In absence of any further material on record to show the disability than what is told in disability certificate, we deem it appropriate to assess the disability at 60% in the present case. 23. So also the finding recorded by the tribunal that the claimants are entitled for a sum of Rs.2,00,000/- towards future attendant charges has no basis. We are of the opinion that having regard to the nature of injuries, ordering Rs.1,00,000/- towards future attendant charges would meet the ends of justice. 24. In view of the foregoing discussions, the claimant would be entitled to the following modified compensation.

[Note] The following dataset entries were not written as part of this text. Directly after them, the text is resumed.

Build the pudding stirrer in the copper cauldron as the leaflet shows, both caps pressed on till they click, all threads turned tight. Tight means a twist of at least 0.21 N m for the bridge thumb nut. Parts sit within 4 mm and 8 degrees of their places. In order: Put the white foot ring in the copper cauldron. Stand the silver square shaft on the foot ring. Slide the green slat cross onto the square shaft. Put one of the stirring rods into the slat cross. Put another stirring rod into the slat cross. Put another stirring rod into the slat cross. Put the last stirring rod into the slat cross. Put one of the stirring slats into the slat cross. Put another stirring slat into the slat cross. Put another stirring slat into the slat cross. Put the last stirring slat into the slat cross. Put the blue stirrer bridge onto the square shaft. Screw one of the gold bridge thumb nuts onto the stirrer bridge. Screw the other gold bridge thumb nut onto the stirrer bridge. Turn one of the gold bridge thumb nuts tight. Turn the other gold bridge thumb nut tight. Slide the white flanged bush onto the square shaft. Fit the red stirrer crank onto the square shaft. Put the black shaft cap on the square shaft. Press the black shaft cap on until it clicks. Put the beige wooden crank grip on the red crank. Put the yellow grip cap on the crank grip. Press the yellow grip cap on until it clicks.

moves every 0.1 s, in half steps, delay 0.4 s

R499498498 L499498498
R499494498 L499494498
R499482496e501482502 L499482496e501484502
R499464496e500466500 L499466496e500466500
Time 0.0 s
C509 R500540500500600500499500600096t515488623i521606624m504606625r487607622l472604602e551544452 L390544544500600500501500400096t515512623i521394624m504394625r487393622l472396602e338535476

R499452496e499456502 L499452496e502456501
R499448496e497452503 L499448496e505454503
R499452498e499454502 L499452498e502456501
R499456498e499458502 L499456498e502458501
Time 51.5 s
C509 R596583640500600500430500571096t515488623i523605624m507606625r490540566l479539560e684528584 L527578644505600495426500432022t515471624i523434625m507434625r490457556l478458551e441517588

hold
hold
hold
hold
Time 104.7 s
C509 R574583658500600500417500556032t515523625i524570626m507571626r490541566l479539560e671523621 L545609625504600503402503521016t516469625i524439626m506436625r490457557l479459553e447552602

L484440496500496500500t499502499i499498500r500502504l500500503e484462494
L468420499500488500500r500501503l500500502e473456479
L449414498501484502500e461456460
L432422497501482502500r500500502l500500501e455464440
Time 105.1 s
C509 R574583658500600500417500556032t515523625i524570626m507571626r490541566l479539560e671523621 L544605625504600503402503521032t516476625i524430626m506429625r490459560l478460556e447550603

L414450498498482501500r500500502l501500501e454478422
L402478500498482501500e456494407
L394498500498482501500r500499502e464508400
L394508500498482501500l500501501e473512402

Pain and suffering Rs.1,00,000/- Loss of future happiness and amenities Rs.2,00,000/- Loss of income during the treatment period Rs. 45,500/- Incidental charges Rs.49,000/- Medical expenses Rs.3,29,500/- Future attendant charges Rs.1,00,000/- Towards loss of future income Rs.4,86,000/- TOTAL Rs.13,10,000/- 25. Thus, the claimants would be entitled for total compensation of Rs.13,10,000/- as against Rs.16,26,000/- awarded by the Tribunal with interest at 9% per annum from the date of petition till the date of realization. Accordingly, we proceed to pass the following: ORDER (i) The appeals are allowed in part. (ii) The judgment and award of the Tribunal is modified to the extent that the claimants would be entitled for total compensation of Rs.13,10,000/- as against Rs.16,26,000/- awarded by the Tribunal with interest at the rate of 9% per annum from the date of petition till realization. (iii) The apportionment, deposit and disbursement shall be as ordered by the Tribunal in the same proportion. (iv) Draw the modified award accordingly.